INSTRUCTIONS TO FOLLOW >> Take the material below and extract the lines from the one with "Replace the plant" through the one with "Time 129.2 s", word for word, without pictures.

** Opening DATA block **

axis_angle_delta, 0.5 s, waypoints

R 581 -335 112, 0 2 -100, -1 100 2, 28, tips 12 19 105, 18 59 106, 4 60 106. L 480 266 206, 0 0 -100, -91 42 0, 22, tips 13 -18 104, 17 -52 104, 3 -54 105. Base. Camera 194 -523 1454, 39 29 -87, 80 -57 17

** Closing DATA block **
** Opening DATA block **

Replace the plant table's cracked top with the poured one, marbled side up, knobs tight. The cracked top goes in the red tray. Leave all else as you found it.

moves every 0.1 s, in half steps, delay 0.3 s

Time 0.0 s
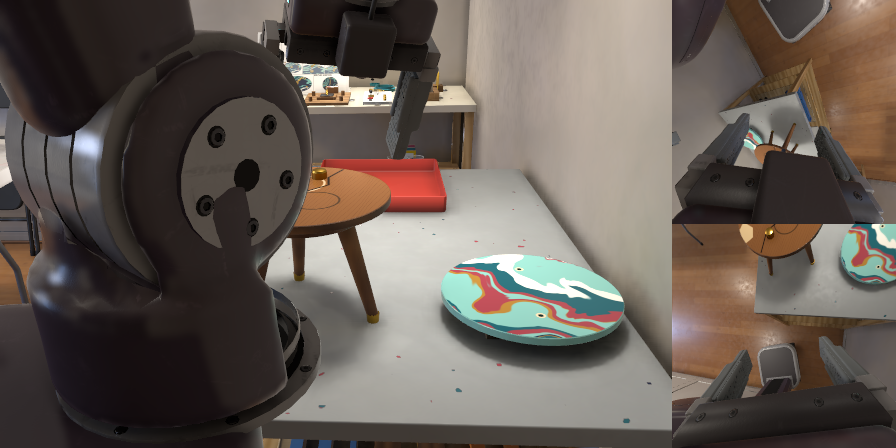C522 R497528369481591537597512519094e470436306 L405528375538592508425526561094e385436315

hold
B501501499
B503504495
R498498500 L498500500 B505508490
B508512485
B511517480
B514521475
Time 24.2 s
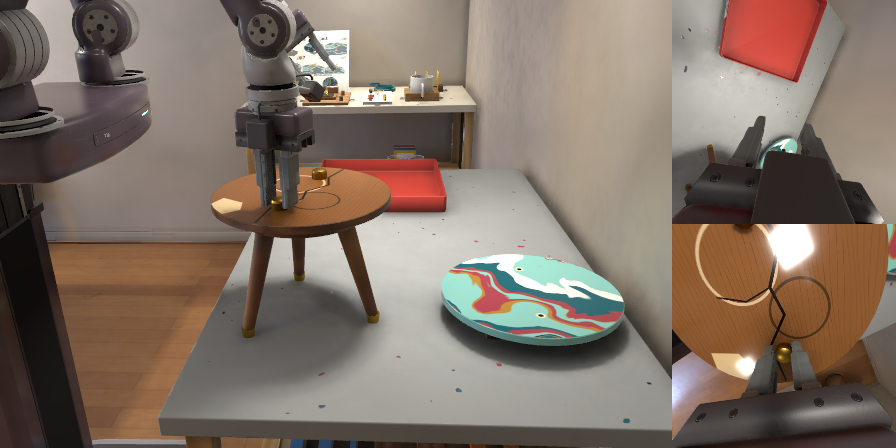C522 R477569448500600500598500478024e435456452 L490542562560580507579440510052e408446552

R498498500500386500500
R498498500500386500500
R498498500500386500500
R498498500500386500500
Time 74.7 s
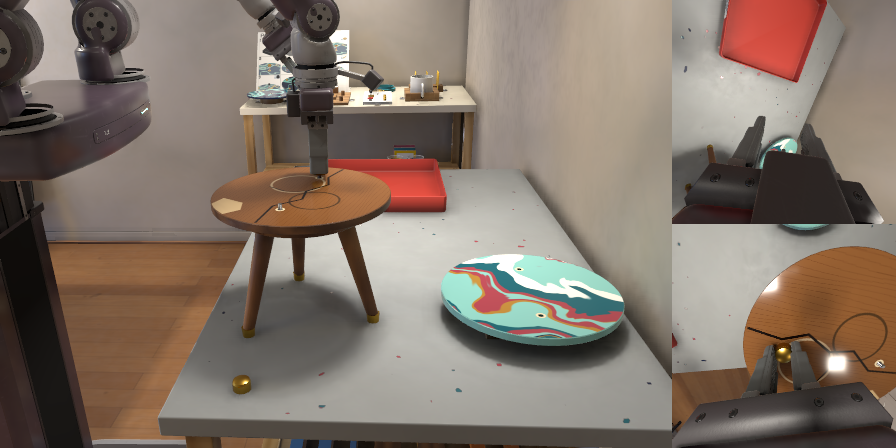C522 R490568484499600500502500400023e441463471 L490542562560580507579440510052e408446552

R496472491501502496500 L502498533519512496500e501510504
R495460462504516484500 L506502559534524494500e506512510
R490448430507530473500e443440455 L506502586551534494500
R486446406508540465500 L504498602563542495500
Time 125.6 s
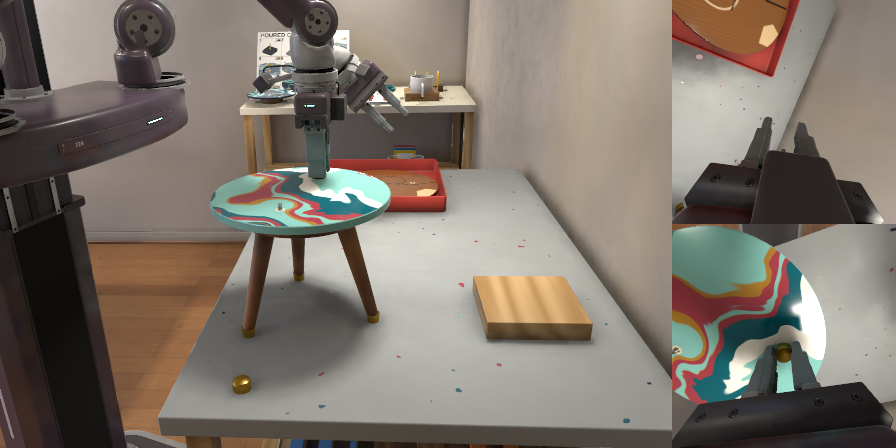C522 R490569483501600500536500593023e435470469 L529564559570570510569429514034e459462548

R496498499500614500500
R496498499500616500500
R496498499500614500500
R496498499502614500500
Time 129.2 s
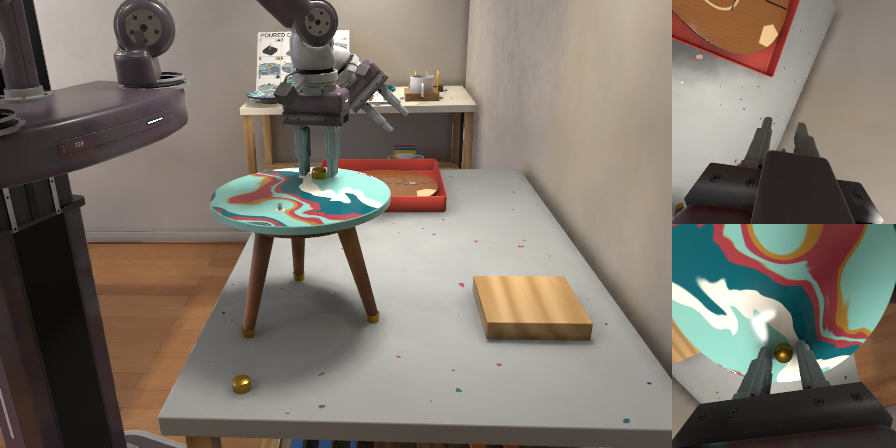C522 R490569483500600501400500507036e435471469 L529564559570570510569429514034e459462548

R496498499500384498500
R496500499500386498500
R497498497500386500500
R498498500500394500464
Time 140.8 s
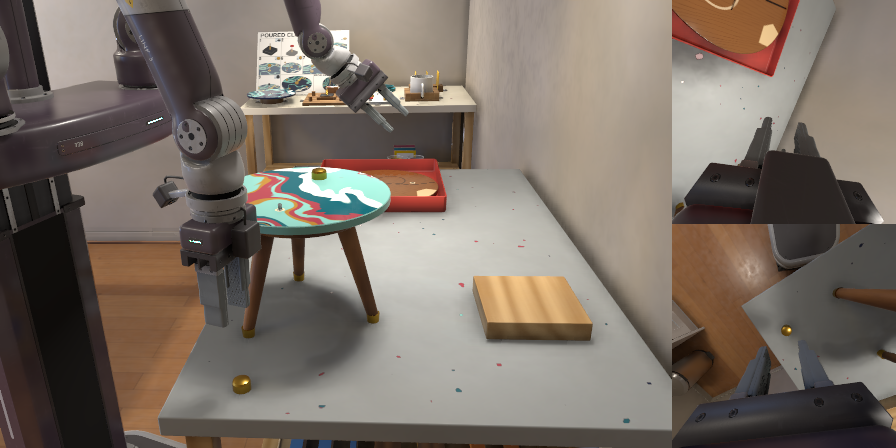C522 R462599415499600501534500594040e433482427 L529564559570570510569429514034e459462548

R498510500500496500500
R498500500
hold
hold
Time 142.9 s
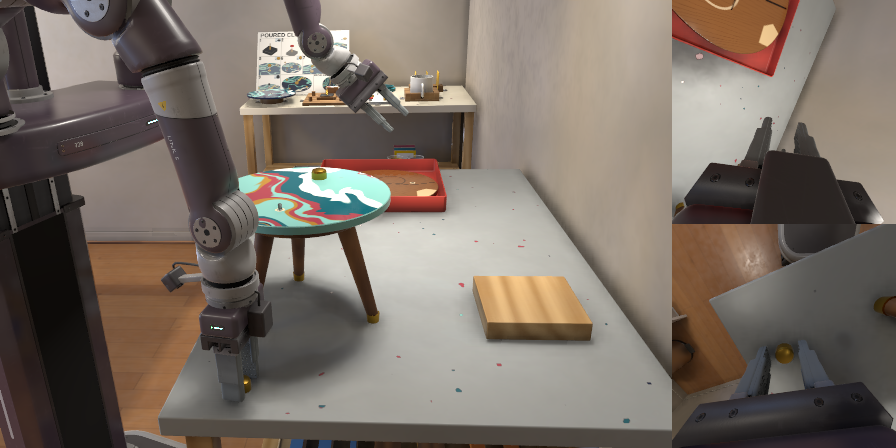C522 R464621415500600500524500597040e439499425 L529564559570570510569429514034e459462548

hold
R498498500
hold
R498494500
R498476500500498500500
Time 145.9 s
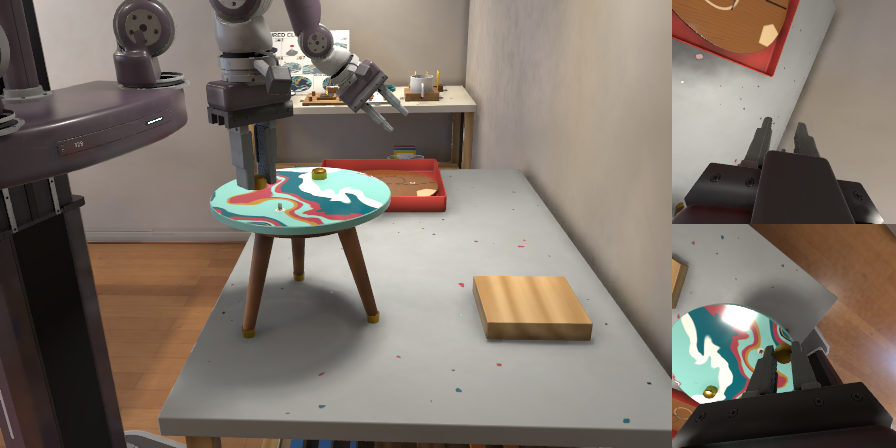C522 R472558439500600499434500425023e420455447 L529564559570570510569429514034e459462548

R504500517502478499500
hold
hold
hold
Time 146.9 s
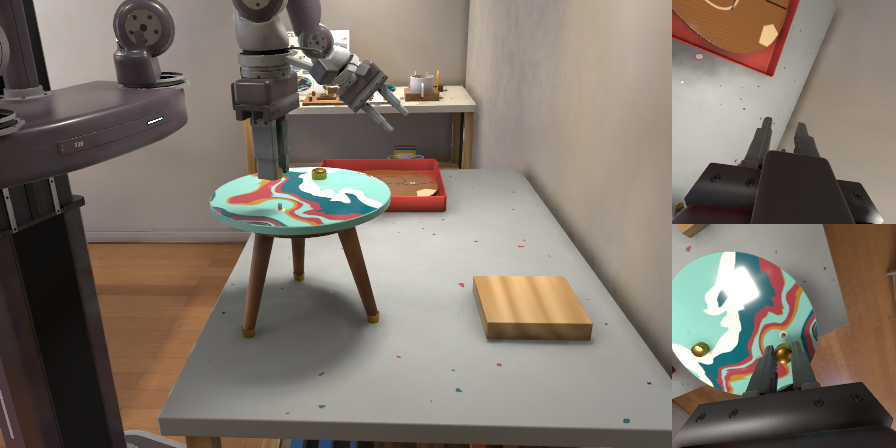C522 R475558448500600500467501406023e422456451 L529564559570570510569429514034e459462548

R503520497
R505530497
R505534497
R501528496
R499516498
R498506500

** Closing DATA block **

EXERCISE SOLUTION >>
Replace the plant table's cracked top with the poured one, marbled side up, knobs tight. The cracked top goes in the red tray. Leave all else as you found it.

moves every 0.1 s, in half steps, delay 0.3 s

Time 0.0 s
C522 R497528369481591537597512519094e470436306 L405528375538592508425526561094e385436315

hold
B501501499
B503504495
R498498500 L498500500 B505508490
B508512485
B511517480
B514521475
Time 24.2 s
C522 R477569448500600500598500478024e435456452 L490542562560580507579440510052e408446552

R498498500500386500500
R498498500500386500500
R498498500500386500500
R498498500500386500500
Time 74.7 s
C522 R490568484499600500502500400023e441463471 L490542562560580507579440510052e408446552

R496472491501502496500 L502498533519512496500e501510504
R495460462504516484500 L506502559534524494500e506512510
R490448430507530473500e443440455 L506502586551534494500
R486446406508540465500 L504498602563542495500
Time 125.6 s
C522 R490569483501600500536500593023e435470469 L529564559570570510569429514034e459462548

R496498499500614500500
R496498499500616500500
R496498499500614500500
R496498499502614500500
Time 129.2 s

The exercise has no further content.